相手の女の子はと言えば、大きな瞳をさらに大きく広げ、俺を見つめていた。
【…とりあえず、手、離そうか。】
すると女の子は、あ。すいません。なんて言ってパッと手を離した。
俺は、わざとらしく溜め息を一つ吐いた。
どうして俺が溜め息を吐いたのか分からなかったらしく、きょとんと俺を見つめていた。
【…そんなに見られても困る。っていうか、プライベートまで追い掛けてこないで。】
しかし、その言葉を合図に、女の子の顔はみるみる不機嫌になっていった。
……なんなんだよ、。扱いづらい。
【…何、なんか言いたいことあるの?】
『……、によー……、』
【っは?、】
『…何よ、バカじゃないの?何で私が用もないのにアンタなんかに声掛けんの。自惚れんな、。』
【んなっ、】
今度は、俺が溜め息を吐かれる番だった。
『あ~、無駄な時間過ごした。
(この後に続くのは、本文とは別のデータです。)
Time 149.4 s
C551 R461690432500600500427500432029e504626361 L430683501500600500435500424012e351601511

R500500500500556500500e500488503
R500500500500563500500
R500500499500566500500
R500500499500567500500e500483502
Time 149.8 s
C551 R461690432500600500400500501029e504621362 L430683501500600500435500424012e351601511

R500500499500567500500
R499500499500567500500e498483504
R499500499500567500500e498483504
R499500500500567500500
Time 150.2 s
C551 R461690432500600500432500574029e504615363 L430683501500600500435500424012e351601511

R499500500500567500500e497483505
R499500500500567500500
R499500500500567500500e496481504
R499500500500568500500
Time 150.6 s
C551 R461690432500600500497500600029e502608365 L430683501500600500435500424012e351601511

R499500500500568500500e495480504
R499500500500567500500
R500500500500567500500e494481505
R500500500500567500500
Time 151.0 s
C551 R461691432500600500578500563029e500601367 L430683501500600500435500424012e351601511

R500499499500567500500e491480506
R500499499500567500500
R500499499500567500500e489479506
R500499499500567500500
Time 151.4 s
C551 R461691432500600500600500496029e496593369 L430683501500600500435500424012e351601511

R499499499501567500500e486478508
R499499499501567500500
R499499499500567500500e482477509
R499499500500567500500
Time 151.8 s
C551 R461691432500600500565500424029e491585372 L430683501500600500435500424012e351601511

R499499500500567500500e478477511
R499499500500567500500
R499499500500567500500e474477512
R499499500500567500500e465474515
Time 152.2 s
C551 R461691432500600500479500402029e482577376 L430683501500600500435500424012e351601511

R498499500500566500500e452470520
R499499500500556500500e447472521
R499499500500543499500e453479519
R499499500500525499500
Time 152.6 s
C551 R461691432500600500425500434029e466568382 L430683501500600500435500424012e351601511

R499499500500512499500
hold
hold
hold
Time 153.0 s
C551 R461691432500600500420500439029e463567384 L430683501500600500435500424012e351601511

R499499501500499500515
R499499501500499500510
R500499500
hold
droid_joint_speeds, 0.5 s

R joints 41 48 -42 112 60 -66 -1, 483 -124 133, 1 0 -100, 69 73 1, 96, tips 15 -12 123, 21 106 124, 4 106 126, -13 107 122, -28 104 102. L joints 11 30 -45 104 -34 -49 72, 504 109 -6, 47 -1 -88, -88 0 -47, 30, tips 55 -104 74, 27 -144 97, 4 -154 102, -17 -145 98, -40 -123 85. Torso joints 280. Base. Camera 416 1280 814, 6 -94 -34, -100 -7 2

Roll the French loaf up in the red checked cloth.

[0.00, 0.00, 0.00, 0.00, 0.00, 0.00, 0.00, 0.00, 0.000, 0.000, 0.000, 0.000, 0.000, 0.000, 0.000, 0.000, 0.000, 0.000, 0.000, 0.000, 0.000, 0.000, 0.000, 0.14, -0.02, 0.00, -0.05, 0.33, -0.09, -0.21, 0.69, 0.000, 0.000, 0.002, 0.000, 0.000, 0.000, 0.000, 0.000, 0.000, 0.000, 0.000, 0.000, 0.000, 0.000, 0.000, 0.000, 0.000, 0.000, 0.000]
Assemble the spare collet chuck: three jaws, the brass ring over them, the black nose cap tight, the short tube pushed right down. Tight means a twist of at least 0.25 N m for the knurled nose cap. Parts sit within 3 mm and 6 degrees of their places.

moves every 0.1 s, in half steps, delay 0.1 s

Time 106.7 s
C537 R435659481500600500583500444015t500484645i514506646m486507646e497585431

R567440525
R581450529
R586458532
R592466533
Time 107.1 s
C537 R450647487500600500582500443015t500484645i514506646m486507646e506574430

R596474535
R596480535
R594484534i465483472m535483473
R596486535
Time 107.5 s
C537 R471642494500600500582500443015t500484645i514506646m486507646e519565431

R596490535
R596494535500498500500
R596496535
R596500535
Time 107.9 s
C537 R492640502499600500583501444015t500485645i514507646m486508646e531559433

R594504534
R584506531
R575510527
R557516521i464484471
こんな物拾わなきゃよかった。』
【………は、?】
『…今度から気を付けなね、』
彼女の手から俺へ放られたのは、どこからどう見ても俺の財布で。
【これ……】
今の事態を理解すればするほど俺の血の気がさぁぁぁっと引いた。
『そこの曲がり角で落としたよ、。』
【あ…。…ありがt『なのに罵声で返されるとはね~。やってらんない。』
【ごめん…。てっきり、しつこいファンの子かと思って……、】
『…私もちょっと言い過ぎた、……』
【さっきの“自惚れんな。”はけっこう効いた、。】
『そこは事実だから問題なし。』
【……………。】
______.....
これが、凜と俺の出会い。
______.....
【ふは、】
『…何、急に笑い出して気持ち悪い。』
【いや、凜と俺が初めて会った日のこと思い出してた。】
『…………。』
【あれから、もう2年が経つんだなぁって。】
『…だね、。あの時は、一発ぶん殴ってやろうかと思った。』
【……………。】
出会いは唐突に。
きっと運命だったんだね、俺達。